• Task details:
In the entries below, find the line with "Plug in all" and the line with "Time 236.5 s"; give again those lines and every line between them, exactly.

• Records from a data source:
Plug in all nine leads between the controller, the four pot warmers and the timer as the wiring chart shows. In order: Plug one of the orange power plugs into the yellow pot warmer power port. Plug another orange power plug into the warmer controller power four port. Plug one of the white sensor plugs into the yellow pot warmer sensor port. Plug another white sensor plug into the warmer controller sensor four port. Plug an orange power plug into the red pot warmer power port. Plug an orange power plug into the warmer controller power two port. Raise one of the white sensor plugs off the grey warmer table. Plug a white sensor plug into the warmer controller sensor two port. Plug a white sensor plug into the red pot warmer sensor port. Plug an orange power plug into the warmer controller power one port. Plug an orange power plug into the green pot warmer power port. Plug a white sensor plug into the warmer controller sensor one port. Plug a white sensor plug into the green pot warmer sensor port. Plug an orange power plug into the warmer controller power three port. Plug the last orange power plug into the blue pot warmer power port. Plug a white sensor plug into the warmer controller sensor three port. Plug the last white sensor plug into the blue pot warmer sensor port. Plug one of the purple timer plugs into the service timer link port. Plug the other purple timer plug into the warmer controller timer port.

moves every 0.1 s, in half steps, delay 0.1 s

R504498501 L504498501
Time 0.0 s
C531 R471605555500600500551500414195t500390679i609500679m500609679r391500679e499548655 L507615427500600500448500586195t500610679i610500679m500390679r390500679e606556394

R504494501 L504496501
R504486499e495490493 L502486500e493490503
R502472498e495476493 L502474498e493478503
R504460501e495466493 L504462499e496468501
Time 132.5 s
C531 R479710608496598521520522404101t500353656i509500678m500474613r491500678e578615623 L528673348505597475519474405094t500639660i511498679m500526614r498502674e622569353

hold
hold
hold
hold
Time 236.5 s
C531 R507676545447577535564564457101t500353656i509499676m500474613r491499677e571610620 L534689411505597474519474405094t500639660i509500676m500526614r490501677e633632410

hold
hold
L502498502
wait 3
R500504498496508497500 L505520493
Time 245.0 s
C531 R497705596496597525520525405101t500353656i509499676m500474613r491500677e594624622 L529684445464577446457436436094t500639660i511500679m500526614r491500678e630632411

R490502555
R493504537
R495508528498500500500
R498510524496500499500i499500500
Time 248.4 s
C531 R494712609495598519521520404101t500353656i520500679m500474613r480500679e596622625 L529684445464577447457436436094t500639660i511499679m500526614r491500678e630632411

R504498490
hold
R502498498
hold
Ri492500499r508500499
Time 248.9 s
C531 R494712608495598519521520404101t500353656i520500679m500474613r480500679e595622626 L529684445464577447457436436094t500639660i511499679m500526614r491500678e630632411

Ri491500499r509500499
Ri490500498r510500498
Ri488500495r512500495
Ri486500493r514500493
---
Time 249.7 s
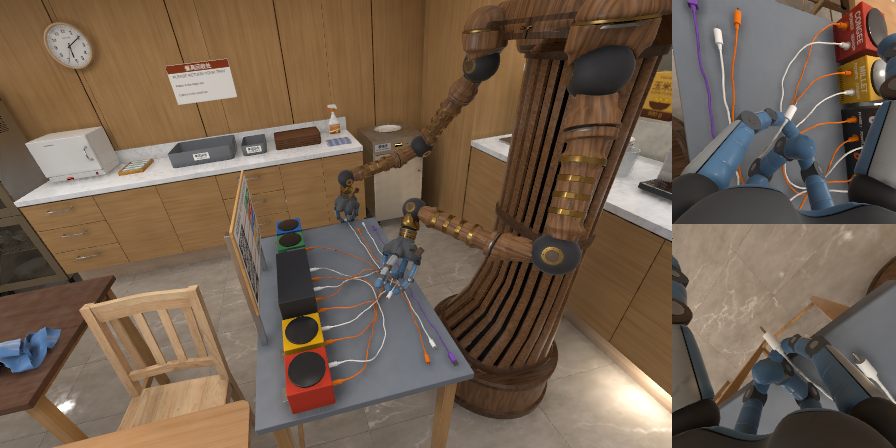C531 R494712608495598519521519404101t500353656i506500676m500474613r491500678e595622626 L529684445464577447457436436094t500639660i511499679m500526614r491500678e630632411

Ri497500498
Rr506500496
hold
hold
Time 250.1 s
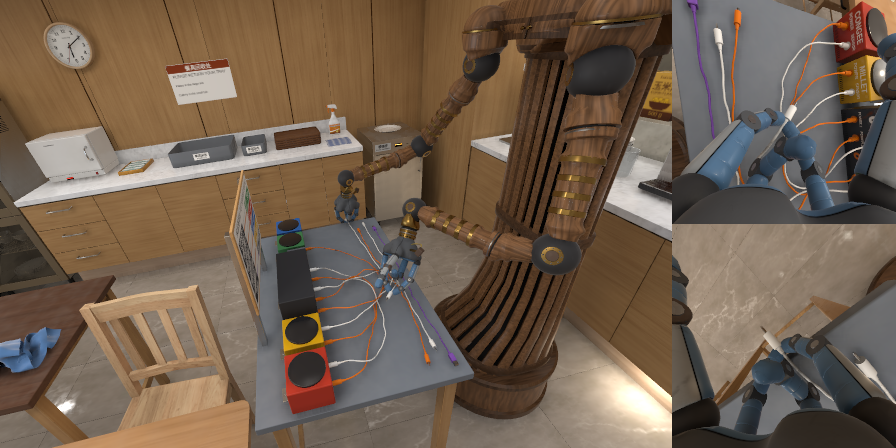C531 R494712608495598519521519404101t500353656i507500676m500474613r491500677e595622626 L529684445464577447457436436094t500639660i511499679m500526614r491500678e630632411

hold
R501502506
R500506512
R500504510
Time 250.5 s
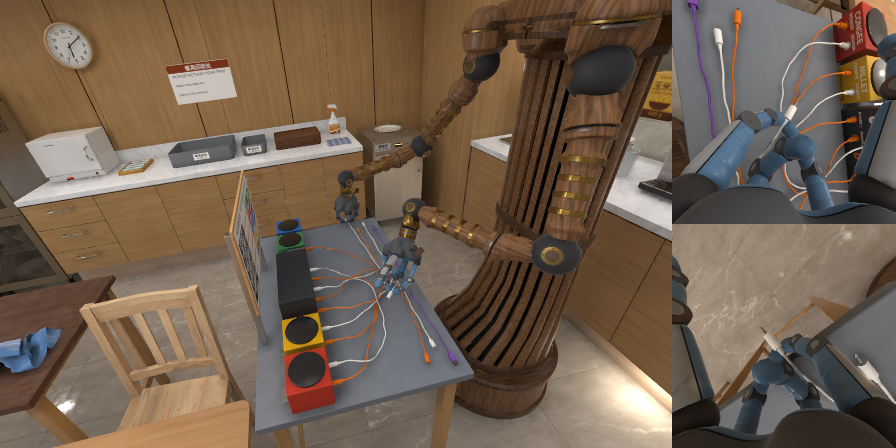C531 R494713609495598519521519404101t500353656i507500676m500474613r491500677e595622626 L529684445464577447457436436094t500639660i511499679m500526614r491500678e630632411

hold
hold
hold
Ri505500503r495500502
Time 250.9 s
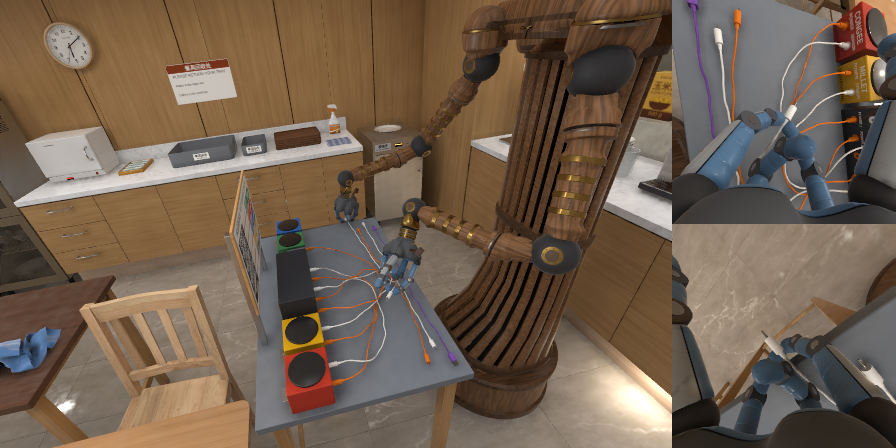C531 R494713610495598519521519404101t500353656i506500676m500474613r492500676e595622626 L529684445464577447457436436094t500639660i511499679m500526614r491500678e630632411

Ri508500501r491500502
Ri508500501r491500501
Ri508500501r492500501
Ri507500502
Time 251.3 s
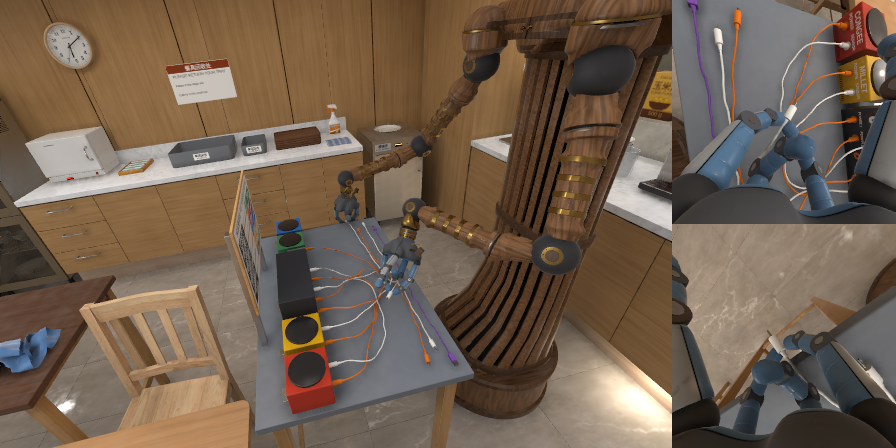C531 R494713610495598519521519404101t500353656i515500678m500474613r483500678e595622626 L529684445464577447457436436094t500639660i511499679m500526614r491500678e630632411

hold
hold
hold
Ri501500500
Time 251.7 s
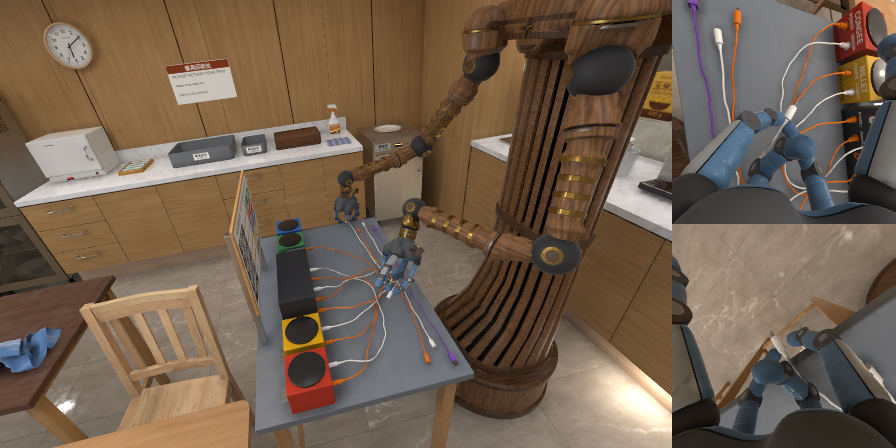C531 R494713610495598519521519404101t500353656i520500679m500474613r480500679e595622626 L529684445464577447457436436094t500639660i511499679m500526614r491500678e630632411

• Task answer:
Plug in all nine leads between the controller, the four pot warmers and the timer as the wiring chart shows. In order: Plug one of the orange power plugs into the yellow pot warmer power port. Plug another orange power plug into the warmer controller power four port. Plug one of the white sensor plugs into the yellow pot warmer sensor port. Plug another white sensor plug into the warmer controller sensor four port. Plug an orange power plug into the red pot warmer power port. Plug an orange power plug into the warmer controller power two port. Raise one of the white sensor plugs off the grey warmer table. Plug a white sensor plug into the warmer controller sensor two port. Plug a white sensor plug into the red pot warmer sensor port. Plug an orange power plug into the warmer controller power one port. Plug an orange power plug into the green pot warmer power port. Plug a white sensor plug into the warmer controller sensor one port. Plug a white sensor plug into the green pot warmer sensor port. Plug an orange power plug into the warmer controller power three port. Plug the last orange power plug into the blue pot warmer power port. Plug a white sensor plug into the warmer controller sensor three port. Plug the last white sensor plug into the blue pot warmer sensor port. Plug one of the purple timer plugs into the service timer link port. Plug the other purple timer plug into the warmer controller timer port.

moves every 0.1 s, in half steps, delay 0.1 s

R504498501 L504498501
Time 0.0 s
C531 R471605555500600500551500414195t500390679i609500679m500609679r391500679e499548655 L507615427500600500448500586195t500610679i610500679m500390679r390500679e606556394

R504494501 L504496501
R504486499e495490493 L502486500e493490503
R502472498e495476493 L502474498e493478503
R504460501e495466493 L504462499e496468501
Time 132.5 s
C531 R479710608496598521520522404101t500353656i509500678m500474613r491500678e578615623 L528673348505597475519474405094t500639660i511498679m500526614r498502674e622569353

hold
hold
hold
hold
Time 236.5 s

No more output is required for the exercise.